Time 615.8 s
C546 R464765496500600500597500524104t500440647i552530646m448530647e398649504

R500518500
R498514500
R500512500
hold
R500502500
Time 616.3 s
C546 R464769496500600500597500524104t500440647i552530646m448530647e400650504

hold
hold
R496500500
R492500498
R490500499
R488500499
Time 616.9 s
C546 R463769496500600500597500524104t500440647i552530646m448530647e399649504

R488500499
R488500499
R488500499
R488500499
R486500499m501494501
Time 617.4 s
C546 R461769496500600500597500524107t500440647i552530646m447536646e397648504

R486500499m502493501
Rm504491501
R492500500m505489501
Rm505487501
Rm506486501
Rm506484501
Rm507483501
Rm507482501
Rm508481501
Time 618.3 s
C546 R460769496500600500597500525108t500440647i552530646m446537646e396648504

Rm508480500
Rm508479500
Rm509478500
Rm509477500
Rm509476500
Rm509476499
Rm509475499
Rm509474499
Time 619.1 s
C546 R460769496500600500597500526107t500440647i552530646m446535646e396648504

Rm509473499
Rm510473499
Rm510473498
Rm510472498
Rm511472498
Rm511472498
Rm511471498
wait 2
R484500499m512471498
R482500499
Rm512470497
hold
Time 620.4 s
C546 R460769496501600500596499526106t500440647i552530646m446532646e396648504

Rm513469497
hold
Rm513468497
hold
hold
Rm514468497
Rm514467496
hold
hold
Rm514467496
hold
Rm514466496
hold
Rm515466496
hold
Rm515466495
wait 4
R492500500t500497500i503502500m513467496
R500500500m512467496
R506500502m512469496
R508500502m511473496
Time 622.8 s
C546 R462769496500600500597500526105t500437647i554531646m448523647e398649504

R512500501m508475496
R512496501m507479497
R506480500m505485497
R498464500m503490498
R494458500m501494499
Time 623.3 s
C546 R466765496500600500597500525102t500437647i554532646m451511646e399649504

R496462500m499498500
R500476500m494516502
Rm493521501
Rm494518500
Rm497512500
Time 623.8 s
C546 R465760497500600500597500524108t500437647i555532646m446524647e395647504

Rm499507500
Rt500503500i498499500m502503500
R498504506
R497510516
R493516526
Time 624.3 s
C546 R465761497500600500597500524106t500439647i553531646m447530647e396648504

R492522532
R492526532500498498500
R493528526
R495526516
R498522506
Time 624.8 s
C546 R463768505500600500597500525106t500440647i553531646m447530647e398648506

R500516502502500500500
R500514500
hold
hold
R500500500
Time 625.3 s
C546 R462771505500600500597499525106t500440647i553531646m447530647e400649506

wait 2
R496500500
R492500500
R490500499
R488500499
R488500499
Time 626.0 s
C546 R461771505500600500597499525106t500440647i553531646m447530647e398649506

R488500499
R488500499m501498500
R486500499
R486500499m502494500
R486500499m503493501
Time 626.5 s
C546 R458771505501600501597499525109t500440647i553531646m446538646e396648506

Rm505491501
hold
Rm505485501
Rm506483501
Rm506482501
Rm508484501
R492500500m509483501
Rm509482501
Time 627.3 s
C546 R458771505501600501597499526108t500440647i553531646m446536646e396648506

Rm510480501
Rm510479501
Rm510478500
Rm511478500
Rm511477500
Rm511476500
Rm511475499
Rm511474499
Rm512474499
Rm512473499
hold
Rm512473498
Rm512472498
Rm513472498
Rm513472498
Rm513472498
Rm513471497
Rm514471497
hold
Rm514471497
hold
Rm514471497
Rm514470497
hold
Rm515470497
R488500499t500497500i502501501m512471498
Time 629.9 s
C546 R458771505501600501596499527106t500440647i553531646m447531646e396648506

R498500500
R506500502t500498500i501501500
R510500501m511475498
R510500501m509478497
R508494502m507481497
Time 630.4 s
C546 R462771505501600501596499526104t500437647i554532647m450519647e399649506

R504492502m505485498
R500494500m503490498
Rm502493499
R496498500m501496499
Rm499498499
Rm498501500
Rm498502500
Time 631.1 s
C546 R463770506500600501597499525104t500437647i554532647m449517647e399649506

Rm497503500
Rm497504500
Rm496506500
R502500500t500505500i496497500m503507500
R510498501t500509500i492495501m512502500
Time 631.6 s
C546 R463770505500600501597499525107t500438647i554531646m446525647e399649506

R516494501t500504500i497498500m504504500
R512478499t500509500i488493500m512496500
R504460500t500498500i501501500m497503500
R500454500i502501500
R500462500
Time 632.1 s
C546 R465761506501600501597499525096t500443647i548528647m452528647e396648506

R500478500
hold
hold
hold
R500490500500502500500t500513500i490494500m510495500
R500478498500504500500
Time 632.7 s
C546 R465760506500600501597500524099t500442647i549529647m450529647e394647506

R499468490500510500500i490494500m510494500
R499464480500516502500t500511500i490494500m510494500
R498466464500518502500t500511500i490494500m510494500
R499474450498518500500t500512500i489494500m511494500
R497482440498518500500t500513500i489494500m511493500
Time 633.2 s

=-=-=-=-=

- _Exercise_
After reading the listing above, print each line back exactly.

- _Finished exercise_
Time 615.8 s
C546 R464765496500600500597500524104t500440647i552530646m448530647e398649504

R500518500
R498514500
R500512500
hold
R500502500
Time 616.3 s
C546 R464769496500600500597500524104t500440647i552530646m448530647e400650504

hold
hold
R496500500
R492500498
R490500499
R488500499
Time 616.9 s
C546 R463769496500600500597500524104t500440647i552530646m448530647e399649504

R488500499
R488500499
R488500499
R488500499
R486500499m501494501
Time 617.4 s
C546 R461769496500600500597500524107t500440647i552530646m447536646e397648504

R486500499m502493501
Rm504491501
R492500500m505489501
Rm505487501
Rm506486501
Rm506484501
Rm507483501
Rm507482501
Rm508481501
Time 618.3 s
C546 R460769496500600500597500525108t500440647i552530646m446537646e396648504

Rm508480500
Rm508479500
Rm509478500
Rm509477500
Rm509476500
Rm509476499
Rm509475499
Rm509474499
Time 619.1 s
C546 R460769496500600500597500526107t500440647i552530646m446535646e396648504

Rm509473499
Rm510473499
Rm510473498
Rm510472498
Rm511472498
Rm511472498
Rm511471498
wait 2
R484500499m512471498
R482500499
Rm512470497
hold
Time 620.4 s
C546 R460769496501600500596499526106t500440647i552530646m446532646e396648504

Rm513469497
hold
Rm513468497
hold
hold
Rm514468497
Rm514467496
hold
hold
Rm514467496
hold
Rm514466496
hold
Rm515466496
hold
Rm515466495
wait 4
R492500500t500497500i503502500m513467496
R500500500m512467496
R506500502m512469496
R508500502m511473496
Time 622.8 s
C546 R462769496500600500597500526105t500437647i554531646m448523647e398649504

R512500501m508475496
R512496501m507479497
R506480500m505485497
R498464500m503490498
R494458500m501494499
Time 623.3 s
C546 R466765496500600500597500525102t500437647i554532646m451511646e399649504

R496462500m499498500
R500476500m494516502
Rm493521501
Rm494518500
Rm497512500
Time 623.8 s
C546 R465760497500600500597500524108t500437647i555532646m446524647e395647504

Rm499507500
Rt500503500i498499500m502503500
R498504506
R497510516
R493516526
Time 624.3 s
C546 R465761497500600500597500524106t500439647i553531646m447530647e396648504

R492522532
R492526532500498498500
R493528526
R495526516
R498522506
Time 624.8 s
C546 R463768505500600500597500525106t500440647i553531646m447530647e398648506

R500516502502500500500
R500514500
hold
hold
R500500500
Time 625.3 s
C546 R462771505500600500597499525106t500440647i553531646m447530647e400649506

wait 2
R496500500
R492500500
R490500499
R488500499
R488500499
Time 626.0 s
C546 R461771505500600500597499525106t500440647i553531646m447530647e398649506

R488500499
R488500499m501498500
R486500499
R486500499m502494500
R486500499m503493501
Time 626.5 s
C546 R458771505501600501597499525109t500440647i553531646m446538646e396648506

Rm505491501
hold
Rm505485501
Rm506483501
Rm506482501
Rm508484501
R492500500m509483501
Rm509482501
Time 627.3 s
C546 R458771505501600501597499526108t500440647i553531646m446536646e396648506

Rm510480501
Rm510479501
Rm510478500
Rm511478500
Rm511477500
Rm511476500
Rm511475499
Rm511474499
Rm512474499
Rm512473499
hold
Rm512473498
Rm512472498
Rm513472498
Rm513472498
Rm513472498
Rm513471497
Rm514471497
hold
Rm514471497
hold
Rm514471497
Rm514470497
hold
Rm515470497
R488500499t500497500i502501501m512471498
Time 629.9 s
C546 R458771505501600501596499527106t500440647i553531646m447531646e396648506

R498500500
R506500502t500498500i501501500
R510500501m511475498
R510500501m509478497
R508494502m507481497
Time 630.4 s
C546 R462771505501600501596499526104t500437647i554532647m450519647e399649506

R504492502m505485498
R500494500m503490498
Rm502493499
R496498500m501496499
Rm499498499
Rm498501500
Rm498502500
Time 631.1 s
C546 R463770506500600501597499525104t500437647i554532647m449517647e399649506

Rm497503500
Rm497504500
Rm496506500
R502500500t500505500i496497500m503507500
R510498501t500509500i492495501m512502500
Time 631.6 s
C546 R463770505500600501597499525107t500438647i554531646m446525647e399649506

R516494501t500504500i497498500m504504500
R512478499t500509500i488493500m512496500
R504460500t500498500i501501500m497503500
R500454500i502501500
R500462500
Time 632.1 s
C546 R465761506501600501597499525096t500443647i548528647m452528647e396648506

R500478500
hold
hold
hold
R500490500500502500500t500513500i490494500m510495500
R500478498500504500500
Time 632.7 s
C546 R465760506500600501597500524099t500442647i549529647m450529647e394647506

R499468490500510500500i490494500m510494500
R499464480500516502500t500511500i490494500m510494500
R498466464500518502500t500511500i490494500m510494500
R499474450498518500500t500512500i489494500m511494500
R497482440498518500500t500513500i489494500m511493500
Time 633.2 s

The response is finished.